I think if your hypothesis is true, it will hold that the values for (ii) are typically much smaller than the values in (i), and the values for F(n) in (iii) will generally tend to increase as n increases (up to a finite limit, because eventually you will have covered all sequences of length m). On the other hand, if H2 is correct, the values for (i), (ii), and (iii) will all be pretty similar.
Now, with all that being said, I’m not sure that your thought experiment #2 carries across to a prior as to whether or not certain logical statements are true. It may be an interesting experiment to actually try in practice, though.
A useful point of contrast is the idea of a normal number, as pi and e are widely believed to be. The crucial difference is that normal-ness requires the asymptotic frequencies to be the same for all strings of the same length, which is very different to the criterion I mentioned above.
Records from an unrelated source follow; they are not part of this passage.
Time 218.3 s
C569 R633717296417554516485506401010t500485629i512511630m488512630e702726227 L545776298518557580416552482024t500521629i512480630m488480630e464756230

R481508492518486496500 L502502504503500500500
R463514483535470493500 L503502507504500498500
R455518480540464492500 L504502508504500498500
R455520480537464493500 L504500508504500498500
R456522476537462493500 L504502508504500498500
More complicated hypotheses have to be on average at least exponentially less likely, because there are exponentially many of them. There are probability measures that decline with length faster than exponential, but none that are slower. One could even say that the Solomonoff probabilities decline as slowly as possible.
The analogy between Solomonoff induction and a simplicity prior on logical sentences is not perfect.
EDIT: What I mean is: and so I’m not sold that the reasons Solomonoff induction uses an exponential distribution also applies to logical sentences.
For example, in thought experiment 1, it is totally allowed that there are only 3 options. If this was solomonoff induction, there are always an infinite number of programs that fit the data. But in thought experiment 1, the only options realio trulio are A, B and C. There are no bad consequences if you give them probabilities proportional to a power law—or at least not the same bad consequences.